За последние годы Искандер не выпустил ни одной новой вещи. Голова была светлая, но…
Помню, лет пять назад я спросил Фазиля, что он сейчас пишет. Фазиль ответил, что не пишет ничего и раздражённо скривился – видимо, похожими вопросами его доставали не раз. Потом объяснил:
- Я как-то спросил прекрасного поэта Семена Липкина, почему он давно не печатает новое. Липкин ответил: я стал забывать слова. А теперь и я забываю слова…
Не пишущий писатель фигура трагическая. Он постоянно грызёт себя, а не грызёт, так грызут окружающие. Над чем работаете, что на письменном столе, когда порадуете новой вещью… Что делать – послать всех матом? Но это не про интеллигентнейшего Фазиля…
Некоторые литераторы, теряющие способность писать, загодя готовят себе «запасные аэродромы». Кто уходит в педагогику, кто делает политическую карьеру, кто охотно вещает со всех мыслимых трибун или светит популярной физиономией на бесчисленных круглых столах. Искандеру все это не подходило, он был не из породы говорунов. Порой самый простой вопрос заставлял его надолго задумываться, искать фразы, напряженно морщить лоб. Он не был умным человеком в употребительном смысле слова – он был мудрым человеком. Ему очень подходили строчки его любимого Пастернака: «Во всем мне хочется дойти до самой сути». И в стихах, и в прозе, и в публицистике он доходил до сути, как мало кто еще.
Последние года три он не выходил из дома. Когда исполнилось восемьдесят пять, в большом зале ЦДЛ отмечали его юбилей. Но без юбиляра – Искандер на торжество не приехал. Сидеть два часа на сцене в парадном костюме, смотреть, как многочисленные поздравители шевелят губами, и вежливо кивать (слышал он уже очень плохо) на такие жертвы Фазиль, с его врождённым чувством юмора, пойти не мог.
Когда-то Толстой сформулировал несколько принципов творчества. Первый был очень чёткий: не пишите, если можете не писать. Из литераторов нашего поколения Искандер следовал этому правилу наиболее последовательно. Он издал множество книг, получил много премий и всяческих наград. Но он никогда не писал ради денег, ради славы, ради премий и орденов. Может, поэтому у него практически не было врагов: коммерческие патриоты, жадною толпой стоящие у трона, не видели в нем конкурента. Как всякий порядочный человек, Фазиль, конечно же, был демократом, презирал карьеристов, политических проходимцев.

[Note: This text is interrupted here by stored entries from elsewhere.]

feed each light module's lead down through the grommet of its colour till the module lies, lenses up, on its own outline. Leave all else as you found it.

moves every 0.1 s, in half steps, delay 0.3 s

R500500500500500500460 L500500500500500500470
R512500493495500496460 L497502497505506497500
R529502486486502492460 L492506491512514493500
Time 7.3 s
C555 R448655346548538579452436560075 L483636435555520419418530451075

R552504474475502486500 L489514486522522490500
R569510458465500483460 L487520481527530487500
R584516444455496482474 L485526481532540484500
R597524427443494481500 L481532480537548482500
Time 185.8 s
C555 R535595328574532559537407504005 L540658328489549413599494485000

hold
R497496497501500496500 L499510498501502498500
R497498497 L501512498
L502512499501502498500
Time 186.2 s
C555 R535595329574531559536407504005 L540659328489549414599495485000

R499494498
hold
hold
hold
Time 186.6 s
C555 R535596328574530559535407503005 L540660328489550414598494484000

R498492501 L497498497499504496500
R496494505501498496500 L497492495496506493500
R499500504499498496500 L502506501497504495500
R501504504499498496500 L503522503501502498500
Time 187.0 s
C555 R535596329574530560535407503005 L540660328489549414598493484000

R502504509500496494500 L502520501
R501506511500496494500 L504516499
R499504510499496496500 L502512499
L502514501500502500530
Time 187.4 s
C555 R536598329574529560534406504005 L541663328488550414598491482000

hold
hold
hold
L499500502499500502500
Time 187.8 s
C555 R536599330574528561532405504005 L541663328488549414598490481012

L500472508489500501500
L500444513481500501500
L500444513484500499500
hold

Но не помню его на дискуссиях и митингах: он не был баррикадным борцом, его баррикадой был письменный стол.
Искандер был очень своеобразным человеком. Он не владел компьютером и, вообще, писал ручкой, все его тексты заносила в память механического монстра Тоня, единственная и очень любимая жена. При всей своей мудрости, Фазиль был очень наивен, его было легко разыграть. Не занимался спортом, не имел никаких серьёзных увлечений. Единственным смыслом его жизни было писательство.
Перестав писать, он словно бы потерял этот смысл и перестал бороться за жизнь. Тут он был глубоко не прав – даже не пишущий Искандер был остро необходим литературе. Самим фактом существования он определял масштаб таланта и творческой значимости. При живом Искандере даже самые пробивные литературные карьеристы стеснялись объявлять себя живыми классиками. Теперь, когда Фазиль ушел, настанет их время.
Леонид Жуховицкий
2 ноября 2015 г.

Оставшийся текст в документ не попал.